A paper analysing a decade of lahar warning research at Mt Ruapehu is also timely following the eruption at neighbouring Mt Tongariro last week.
Joint Centre for Disaster Research director Dr David Johnston says the biennial conference, which attracts speakers from across New Zealand and Australia, is the first since a rash of natural disasters including the Canterbury earthquakes, floods in Queensland and the Japan tsunami struck the Asia/Pacific region.
“These conferences usually focus across a range of natural hazards, but because there was a lot of added interest in Christchurch, we have added a pre-conference workshop to focus on the Canterbury earthquakes.”

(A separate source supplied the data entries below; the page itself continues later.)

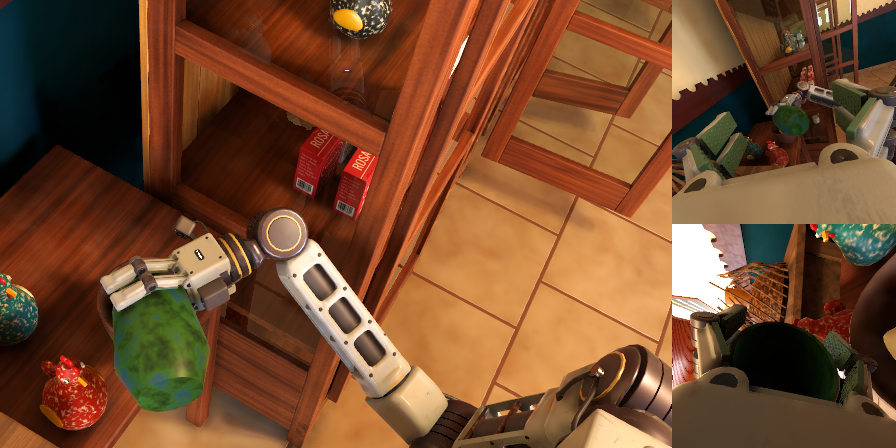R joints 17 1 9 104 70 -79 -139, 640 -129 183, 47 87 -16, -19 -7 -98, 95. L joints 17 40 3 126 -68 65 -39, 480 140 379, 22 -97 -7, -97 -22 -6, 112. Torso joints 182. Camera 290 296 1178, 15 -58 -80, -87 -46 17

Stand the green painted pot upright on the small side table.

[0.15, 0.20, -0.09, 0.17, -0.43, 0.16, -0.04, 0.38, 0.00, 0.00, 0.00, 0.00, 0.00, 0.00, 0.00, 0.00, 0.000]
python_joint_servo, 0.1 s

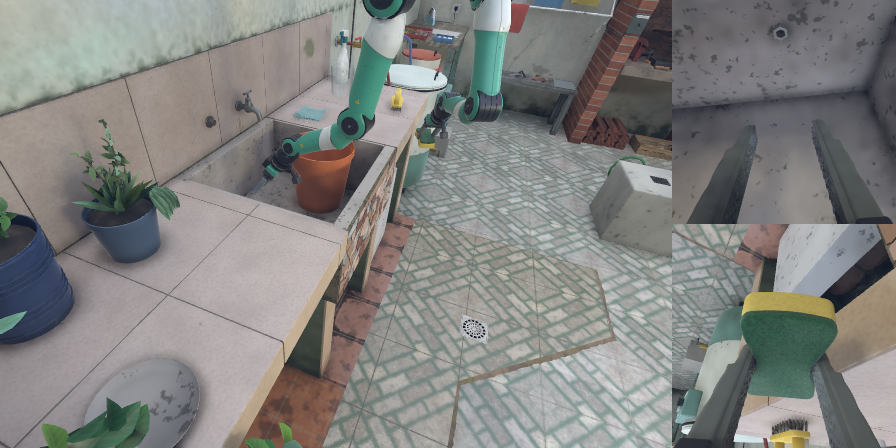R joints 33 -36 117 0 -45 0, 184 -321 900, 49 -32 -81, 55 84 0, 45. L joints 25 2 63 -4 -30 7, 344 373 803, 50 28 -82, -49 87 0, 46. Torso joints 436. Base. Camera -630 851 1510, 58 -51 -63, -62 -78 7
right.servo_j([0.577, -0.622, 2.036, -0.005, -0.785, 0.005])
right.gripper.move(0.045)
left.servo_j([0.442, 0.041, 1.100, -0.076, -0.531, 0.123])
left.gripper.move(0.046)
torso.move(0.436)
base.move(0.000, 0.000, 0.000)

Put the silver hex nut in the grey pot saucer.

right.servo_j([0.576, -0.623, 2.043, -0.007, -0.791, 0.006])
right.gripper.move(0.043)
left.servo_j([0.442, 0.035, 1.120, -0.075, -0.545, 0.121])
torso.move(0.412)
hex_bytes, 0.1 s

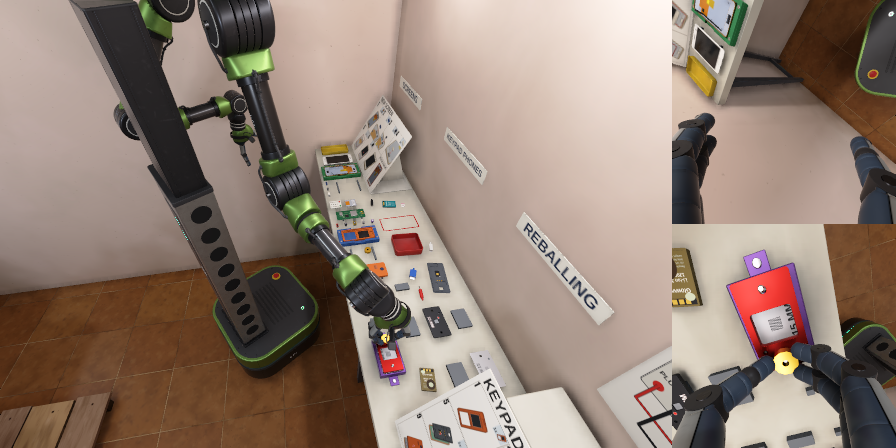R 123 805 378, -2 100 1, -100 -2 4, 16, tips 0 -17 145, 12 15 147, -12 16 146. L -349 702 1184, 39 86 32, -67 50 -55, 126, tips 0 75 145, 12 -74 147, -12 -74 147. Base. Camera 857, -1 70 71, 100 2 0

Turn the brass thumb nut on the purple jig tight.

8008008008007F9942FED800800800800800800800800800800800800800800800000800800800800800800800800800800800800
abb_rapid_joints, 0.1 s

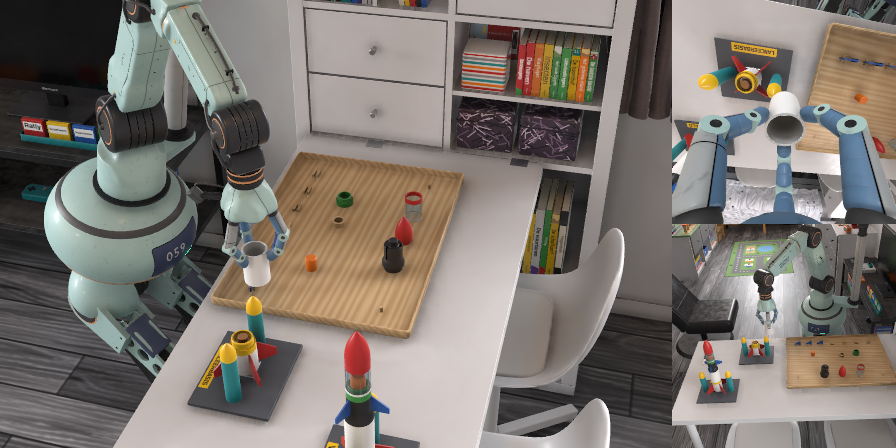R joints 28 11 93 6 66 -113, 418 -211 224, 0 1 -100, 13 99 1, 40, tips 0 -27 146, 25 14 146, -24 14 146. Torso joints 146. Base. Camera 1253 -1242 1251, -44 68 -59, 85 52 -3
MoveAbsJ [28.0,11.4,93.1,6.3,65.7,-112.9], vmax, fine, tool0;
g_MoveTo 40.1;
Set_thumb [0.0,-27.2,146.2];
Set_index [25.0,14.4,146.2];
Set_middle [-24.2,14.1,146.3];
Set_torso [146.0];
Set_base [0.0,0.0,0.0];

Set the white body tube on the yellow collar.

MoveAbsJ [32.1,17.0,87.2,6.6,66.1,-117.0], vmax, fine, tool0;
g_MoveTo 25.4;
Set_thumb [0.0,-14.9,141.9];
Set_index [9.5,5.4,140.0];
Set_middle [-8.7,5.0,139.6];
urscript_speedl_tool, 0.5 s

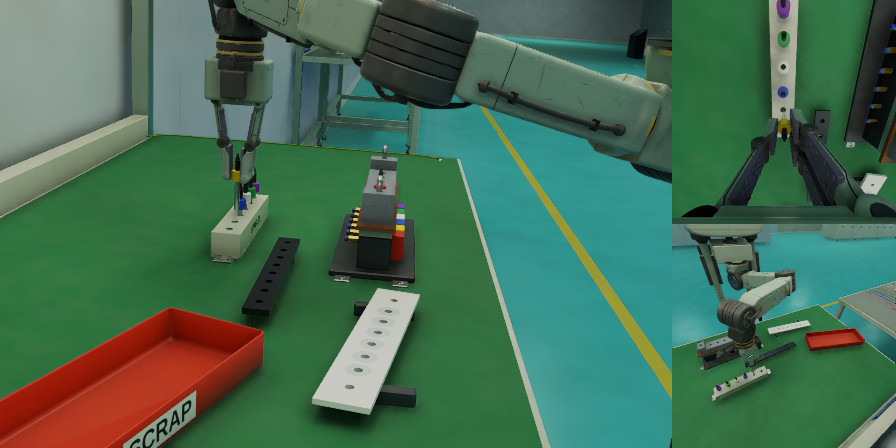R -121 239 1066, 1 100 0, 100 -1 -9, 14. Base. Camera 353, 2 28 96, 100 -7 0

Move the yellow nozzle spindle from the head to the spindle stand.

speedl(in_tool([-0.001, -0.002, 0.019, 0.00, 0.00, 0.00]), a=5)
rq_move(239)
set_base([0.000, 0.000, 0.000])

Organised in partnership with the US-based Earthquake Engineering Research Institute, this workshop will address issues including the consequences of an earthquake to individuals and communities over varying time periods, economic vulnerability arising from such a disaster and the effectiveness of earthquake management procedures.
One of the post-conference workshops will include a field trip around key locations in Christchurch to show the impact of the earthquakes and ongoing recovery efforts.
The Sixth Australasian Natural Hazards Management Conference is being held at Canterbury University on August 21-22. There is a pre-conference workshop on August 20 and further workshops on August 23-24.
The two British Council Christchurch Scholarship winners will be announced at 4.30pm on Wednesday August 22.